The NYSBA Report recommends consideration of the limited avenue for diploma privilege based upon the successful completion of New York law-related coursework. The proposal would allow students from ABA-accredited schools inside and outside of New York to forgo the bar examination entirely if they take a certain number of credits of New York-focused classes during law school. The NYSBA Report does not offer significant detail on the scope of what would be required, other than that “[s]tudents have to graduate with a sufficient grade point average in a sufficient number of New York course credits.” While we are supportive of exploring alternatives to the bar exam as the pathway to admission, this particular idea should be rejected for four reasons.

First, as noted above, this proposal would skew legal education towards narrow parochialism, encouraging students to focus on coursework on a single jurisdiction instead of more broadly applicable doctrinal subjects. While there is no dispute that courses on New York Civil Practice or New York Criminal Law may be helpful to certain students with particular career goals, such elective courses should not receive priority over foundational classes that will equip students with broader and deeper legal vocabularies.

Second, only about half of New York’s bar takers actually attend New York-based law schools.[19] This would effectively mean that out-of-state law schools would largely be foreclosed from giving their students this pathway to diploma privilege.
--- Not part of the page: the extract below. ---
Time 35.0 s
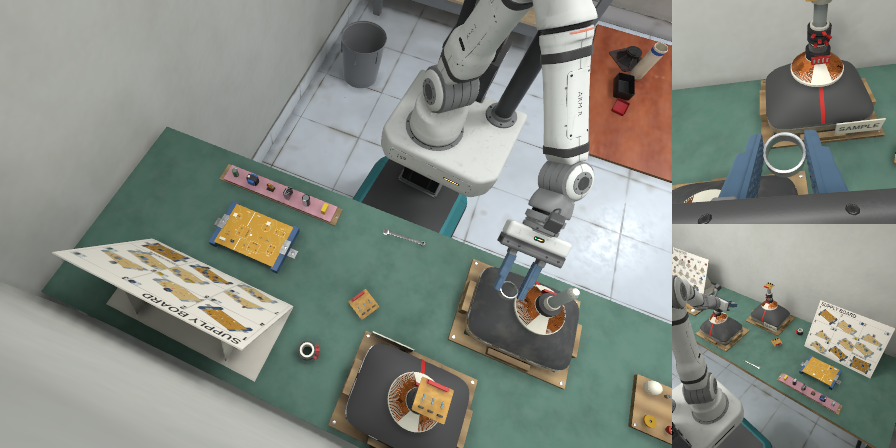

Alternatively, it would mean that those out-of-state schools would need to invest in developing curricula and hiring qualified faculty to teach New York-focused courses.[20]

Third, other states may follow New York’s lead, and decide to require a high degree of coursework in their state’s law for bar admission. New York law schools would suddenly feel pressured to add “tracks” of coursework in the law of New Jersey, Connecticut, Florida, California, and more. Even for the wealthiest law schools, this model would be unsustainable. The net result would be far more parochial legal communities, where graduates of a particular state’s schools largely practiced within that state. The UBE, of course, aims to achieve precisely the opposite: enhanced lawyer mobility. This mobility was among the key rationales for New York’s adoption of the UBE in the first place.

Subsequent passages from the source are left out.